Interfacial Instabilities during Coextrusion of LDPEs
John Perdikoulias and Costas Tzoganakis
Compuplast Canada Inc. Mississauga, Ontario, Canada
Department of Chemical Engineering, University of Waterloo
Waterloo, Ontario, Canada
Abstract
Coextrusion experiments were performed using well characterized LDPE resins in an effort to gain a better understanding of interfacial instability phenomena. The resins used were chosen carefully and included materials of high and low viscosity as well as broad and narrow molecular weight distributions (MWD). The experiments involved the coextrusion of either the same material in both layers or various combinations of the four materials and the focus of the work was to elucidate the effects of flow rates, molecular weight (MW) and MWD on interfacial instability. The effect of the geometry at the point where the materials merged was also investigated.
Introduction
Interfacial instabilities occurring during coextrusion of polyethylene resins is a very crucial problem that has been considerably investigated over the years [1-8]. There are several theories as to the source of these interfacial instabilities. One possibility is that the interfacial instability begins at the point where the materials combine and the interface is created. Another theory is that the interfacial instability is created just prior to the die exit region where the interface usually experiences a maximum shear stress. Another possibility could be that the layer ratios of the materials is such that the flow is inherently unstable and given sufficient time, an interfacial instability can develop.
This paper presents the results of an experimental investigation that was performed in order to obtain a better understanding of the interfacial instability phenomena that may occur during coextrusion. The basic purpose of the experiment was to distinguish between the effects caused by different polymer characteristics and their relationship to the geometry of the flow field.
Experimental
EquipmentExperiments were performed on a Brampton Engineering coextrusion line that was equipped with two 45 mm diameter, 24:1 single screw extruders. The screws had a compression ratio of 2.8:1 and were equipped with fluted mixing sections. The extruders were equipped with gravimetric feeders to control the mass flow rate of material through each layer.

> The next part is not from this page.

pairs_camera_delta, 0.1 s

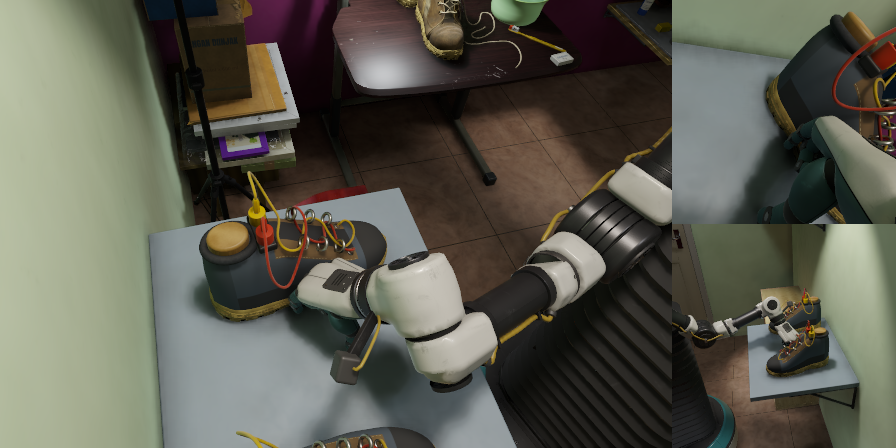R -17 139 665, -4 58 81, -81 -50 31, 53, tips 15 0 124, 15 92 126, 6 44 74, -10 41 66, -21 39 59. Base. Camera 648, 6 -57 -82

The experiments were performed using an 76 mm diameter annular coextrusion die with either a narrow or a wide exit gap. Figure 1 shows the narrow exit gap configuration in which layer ‘A’ flows upward to merge with layer B into a coextrusion area with a 6.35 mm gap and the coextrusion flow channel then converges to a 1.52 mm gap for the last 15 mm of the die exit. In the wide die gap configuration shown in Figure 2, the coextrusion flow channel gap remains at 6.35 mm right up to the die exit. Prior to combining, the polymer is distributed into a uniform annular flow using a flat spiral distribution system.
Figures 1 and 2 |
MaterialsThe materials were judiciously chosen in an attempt to distinguish the difference between the effect s of MW and MWD. Four resins were chosen such that the a factorial type of experiment could be set-up. The commercially available materials used in this study were supplied by Quantum and their complex viscosity and molecular weight parameter values are summarized in Table 1. Resins NA957 and NA960 had a relatively broad MWD while NA345 and NA355 had a relatively narrow MWD. Each resin pair consisted of a relatively high viscosity polymer, NA 960 and NA 355 respectively, and a relative low viscosity polymer, NA 957 and NA 345.
Table 1 |
ProceduresUsing the narrow die gap geometry, the line was started- up and allowed to reach steady-state at a rate of 22.7 kg/hr and an A:B flow ratio of 20:80. The throughput rate was chosen such that the bubble stability could be maintained through all runs. The initial flow ratio of 20:80 was used because it showed no signs of interfacial instability. The two layers are designated as layers ‘A’ and ‘B’ as shown in Figure 1. Upon exiting the die, the coextruded annular sample was cooled with the air ring while it was pulled upward by the nips. This process necessitated finding conditions under which a stable ‘bubble’ could be maintained while making samples which best exhibited instabilities. It was determined that the interfacial instability was more readily observable in relatively thick (250 - 300 micron) film samples.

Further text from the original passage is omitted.